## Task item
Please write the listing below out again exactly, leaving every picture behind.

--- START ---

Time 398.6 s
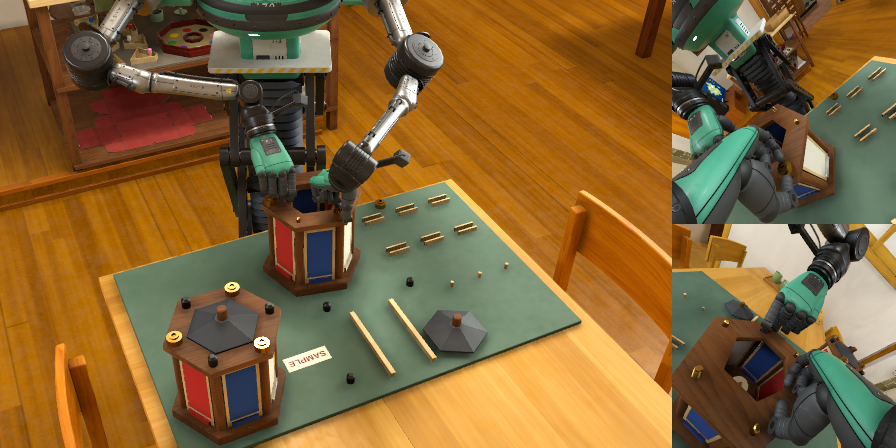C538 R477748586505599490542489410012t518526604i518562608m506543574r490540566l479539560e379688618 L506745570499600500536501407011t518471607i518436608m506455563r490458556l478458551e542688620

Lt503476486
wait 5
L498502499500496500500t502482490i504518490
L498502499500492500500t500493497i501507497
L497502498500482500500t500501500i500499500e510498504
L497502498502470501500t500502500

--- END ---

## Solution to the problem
Time 398.6 s
C538 R477748586505599490542489410012t518526604i518562608m506543574r490540566l479539560e379688618 L506745570499600500536501407011t518471607i518436608m506455563r490458556l478458551e542688620

Lt503476486
wait 5
L498502499500496500500t502482490i504518490
L498502499500492500500t500493497i501507497
L497502498500482500500t500501500i500499500e510498504
L497502498502470501500t500502500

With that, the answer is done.